The JSON file that records pre-cutover GitHub repo settings is stored alongside install manifests in `.manifests/`. This directory is gitignored (machine-specific state). If the user deletes `.manifests/` before running Phase 8 teardown, the teardown falls back to parsing the original description from the `[MIRROR] ... — was: ORIGINAL` format, but cannot restore homepage, wiki, projects, or Pages settings.

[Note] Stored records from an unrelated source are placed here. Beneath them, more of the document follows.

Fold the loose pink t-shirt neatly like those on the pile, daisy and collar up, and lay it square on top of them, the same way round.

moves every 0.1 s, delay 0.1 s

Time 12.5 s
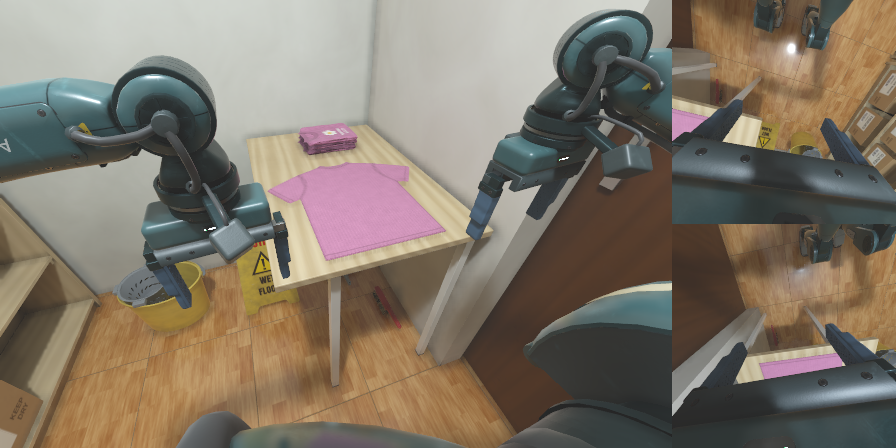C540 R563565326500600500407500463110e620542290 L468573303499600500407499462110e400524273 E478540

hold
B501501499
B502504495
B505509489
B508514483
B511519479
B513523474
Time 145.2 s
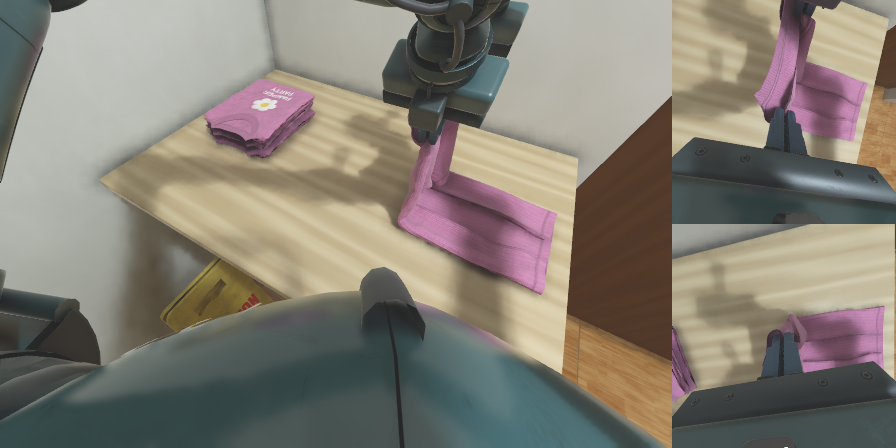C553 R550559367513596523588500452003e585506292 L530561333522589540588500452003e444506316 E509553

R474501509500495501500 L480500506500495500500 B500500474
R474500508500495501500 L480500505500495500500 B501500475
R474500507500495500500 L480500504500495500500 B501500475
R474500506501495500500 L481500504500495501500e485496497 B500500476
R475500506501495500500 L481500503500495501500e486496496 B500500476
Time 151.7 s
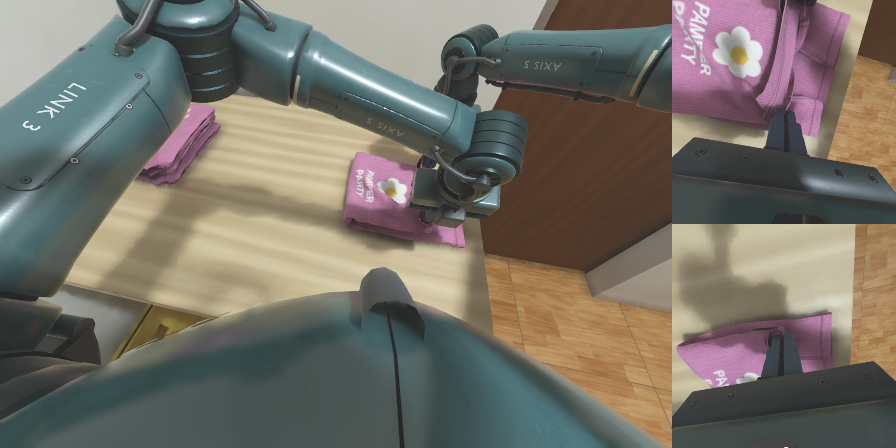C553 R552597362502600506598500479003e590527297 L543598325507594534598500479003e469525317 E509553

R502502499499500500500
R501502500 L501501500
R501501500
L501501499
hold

### SSL renewal cron on Unraid may not survive reboots

The Let's Encrypt renewal cron is added via `crontab` on Unraid. Unraid is not designed for persistent user crontabs — they can be lost on reboot depending on the Unraid version and configuration. A more robust approach would be a dedicated Certbot Docker container with a restart policy, but that adds deployment complexity.

## Security Notes

- **Sensitive files** (`.env`, `runners.conf`, `.manifests/`, `*.pem`, `*.key`, `*.crt`) are in `.gitignore`
- **API tokens** are generated by the scripts and written to `.env` — never hardcoded
- **SSH** uses `BatchMode=yes` (no password prompts) and `StrictHostKeyChecking=accept-new`
- **Passwords** are only used for initial admin creation and token generation — all subsequent API calls use tokens
- **Runner containers** mount the Docker socket — this is root-equivalent access to the host
- **Cross-host SSH keys** are ed25519 with no passphrase (automation keys)

## Prerequisites

| Machine | Requirements |
|---------|-------------|
| MacBook | macOS, Homebrew, jq >= 1.6, curl >= 7.70, git >= 2.30, shellcheck >= 0.8, gh >= 2.0, bw >= 2.0 |
| Unraid | Linux, Docker >= 20.0, docker-compose >= 2.0, jq >= 1.6, existing Nginx container |
| Fedora | Linux with dnf, Docker CE >= 20.0, docker-compose >= 2.0, jq >= 1.6 |
| Network | MacBook can SSH to both servers, DNS A record pointing to Unraid for HTTPS |

## Quick Start

```bash
cp .env.example .env
cp runners.conf.example runners.conf
# Edit both files, then:
./run_all.sh
```

See [USAGE_GUIDE.md](USAGE_GUIDE.md) for the full walkthrough, edge cases, and rollback procedures.